PHP RegEx Help...

Discussion in 'Web Design & Coding' started by SPeedY_B, Mar 14, 2008.

  1. SPeedY_B

    SPeedY_B I may actually be insane.

    Messages:
    15,800
    Location:
    Midlands, England
    I have a full HTML document stored in a variable named $buffer, within the document there are multiple instances of the following (The asterisks in the line above are random numbers.) :
    Code:
    <a href="[b]showMessage.do?mmsId=********&inboxItemId=********[/b]" title="View message">
    I need to grab just the part in bold. I gather the easiest way of doing this is with preg_match_all(); ? Though as I'm useless with the expressions side of things, I could do with some help.
     
  2. LordOfLA

    LordOfLA Godlike!

    Messages:
    7,027
    Location:
    Maidenhead, Berkshire, UK
    /showMessage\.do\?mmsId\=(0-9)*\&inboxItemID\=(0-9)*/

    pop that in and see what you get.. I'm not too hot at regex without a guide of syntax but that should get you started.
     
  3. Geffy

    Geffy Moderator Folding Team

    Messages:
    7,805
    Location:
    United Kingdom
    Yep LordOfLA is sort of on the right track, cept you said you wanted to capture the href portion not just the IDs

    Code:
    /href=["'](showMessage\.do\?mmsId=[0-9]+\&inboxItemID\=[0-9]+)["']/
    This will catch the URL provided its in an href attribute and wrapped by either single or double quotes

    PHP:
    preg_match_all('/href=["\'](showMessage\.do\?mmsId=[0-9]+\&inboxItemID\=[0-9]+)["\']/'$buffer$matches);
    then all the matches should be found in the $matches array, just print_r the var and see what you get.

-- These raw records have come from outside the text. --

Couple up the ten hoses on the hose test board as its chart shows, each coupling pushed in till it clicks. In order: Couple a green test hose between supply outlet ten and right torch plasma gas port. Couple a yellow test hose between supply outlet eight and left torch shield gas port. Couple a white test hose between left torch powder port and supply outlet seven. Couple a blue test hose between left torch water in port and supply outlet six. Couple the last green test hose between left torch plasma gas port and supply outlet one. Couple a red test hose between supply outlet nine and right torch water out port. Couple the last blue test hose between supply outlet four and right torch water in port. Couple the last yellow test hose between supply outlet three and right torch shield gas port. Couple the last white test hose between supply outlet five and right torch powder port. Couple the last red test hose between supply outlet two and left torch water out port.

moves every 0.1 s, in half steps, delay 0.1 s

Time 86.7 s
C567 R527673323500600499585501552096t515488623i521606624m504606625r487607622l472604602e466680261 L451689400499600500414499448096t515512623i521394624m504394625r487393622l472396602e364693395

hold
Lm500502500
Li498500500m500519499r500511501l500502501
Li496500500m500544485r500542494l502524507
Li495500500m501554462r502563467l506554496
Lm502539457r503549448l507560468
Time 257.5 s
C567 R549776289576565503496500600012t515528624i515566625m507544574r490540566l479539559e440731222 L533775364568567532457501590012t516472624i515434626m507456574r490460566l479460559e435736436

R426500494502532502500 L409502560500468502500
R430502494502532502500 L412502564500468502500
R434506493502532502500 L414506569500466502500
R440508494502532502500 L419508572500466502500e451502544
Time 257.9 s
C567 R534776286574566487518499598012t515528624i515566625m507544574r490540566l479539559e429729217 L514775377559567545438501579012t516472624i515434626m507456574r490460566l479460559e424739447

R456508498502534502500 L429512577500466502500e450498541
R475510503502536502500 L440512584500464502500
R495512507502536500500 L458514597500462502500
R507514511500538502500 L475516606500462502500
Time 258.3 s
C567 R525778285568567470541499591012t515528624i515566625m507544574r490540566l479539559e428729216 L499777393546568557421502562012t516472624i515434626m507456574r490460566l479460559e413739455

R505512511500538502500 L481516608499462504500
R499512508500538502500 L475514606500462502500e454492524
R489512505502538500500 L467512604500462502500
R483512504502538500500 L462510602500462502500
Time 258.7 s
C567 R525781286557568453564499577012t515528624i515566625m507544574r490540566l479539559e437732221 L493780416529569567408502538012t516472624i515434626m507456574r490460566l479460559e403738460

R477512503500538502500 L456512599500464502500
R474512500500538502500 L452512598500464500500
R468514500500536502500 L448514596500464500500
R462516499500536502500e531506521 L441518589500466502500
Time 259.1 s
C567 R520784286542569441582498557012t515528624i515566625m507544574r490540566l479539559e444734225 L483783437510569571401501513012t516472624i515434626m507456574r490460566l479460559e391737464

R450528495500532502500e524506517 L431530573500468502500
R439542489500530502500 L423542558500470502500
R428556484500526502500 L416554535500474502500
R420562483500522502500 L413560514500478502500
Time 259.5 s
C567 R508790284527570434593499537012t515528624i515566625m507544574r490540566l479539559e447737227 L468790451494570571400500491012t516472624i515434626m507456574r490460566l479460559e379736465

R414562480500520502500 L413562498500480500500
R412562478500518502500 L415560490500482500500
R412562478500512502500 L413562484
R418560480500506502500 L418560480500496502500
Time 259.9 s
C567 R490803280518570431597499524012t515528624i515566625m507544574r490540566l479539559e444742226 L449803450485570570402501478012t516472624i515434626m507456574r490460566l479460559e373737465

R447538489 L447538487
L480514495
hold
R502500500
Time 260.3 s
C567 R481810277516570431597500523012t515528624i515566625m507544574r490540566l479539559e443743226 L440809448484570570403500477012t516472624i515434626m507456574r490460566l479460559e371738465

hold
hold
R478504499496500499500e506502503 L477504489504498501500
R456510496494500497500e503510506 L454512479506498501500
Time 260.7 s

    Alternatively if you are in PHP5 then you could process it as XML and use an XPath string to get what you want.
     
    Last edited by a moderator: Mar 15, 2008
  4. SPeedY_B

    SPeedY_B I may actually be insane.

    Messages:
    15,800
    Location:
    Midlands, England
    Ok, using this:
    PHP:
    preg_match_all('/href=["\'](showMessage\.do\?mmsId=[0-9]+\&inboxItemID\=[0-9]+)["\']/'$buffer$matches);
    print_r($matches);
    Produces this:
    Code:
    Array
    (
        [0] => Array
            (
            )
    
        [1] => Array
            (
            )
    
    )
    I've made the $buffer print out at the top of the page before using the preg function so I can check what's there manually, and there are four instances (Two unique, printed twice each) of the string I mentioned, so I'm not sure why it's producing what looks like empty arrays?
     
  5. SPeedY_B

    SPeedY_B I may actually be insane.

    Messages:
    15,800
    Location:
    Midlands, England
    Just tried this...
    PHP:
    preg_match_all("/<table>[\s\w\/<>=\\\"]*<\/table>/"$buffer$matches);
    ...as there's only a single table in the entire page. Yet it doesn't produce the expected result.

    When shoving in...
    PHP:
    $buffer 'Hello, rah rah. <table>Niff this is <b>a test</b></table> nooch nooch';
    I'm returned exactly what I'd expect. Not quite sure what's going on.
     
  6. X-Istence

    X-Istence * Political User

    Messages:
    6,498
    Location:
    USA
  7. SPeedY_B

    SPeedY_B I may actually be insane.

    Messages:
    15,800
    Location:
    Midlands, England
    I've deviated into a separate test file now as previously I was grabbing the required page with cURL, so I've snipped some of the page containing bits of the output I need.
    PHP:
    <?php
    $page 
    = <<<EOF

            Start of document removed.

            <table>
                <tr class="tableheadCheckbox">
                    <th> </th>
                    <th>Preview</th>




                    <th><a href="showInbox.do?sortBy=subject&sortOrder=asc"
                           title="Click here to sort by subject">Subject</a></th>



                    <th><a href="showInbox.do?sortBy=from&sortOrder=asc"
                           title="Click here to sort by originator">From</a></th>



                    <th><a href="showInbox.do?sortBy=received&sortOrder=asc"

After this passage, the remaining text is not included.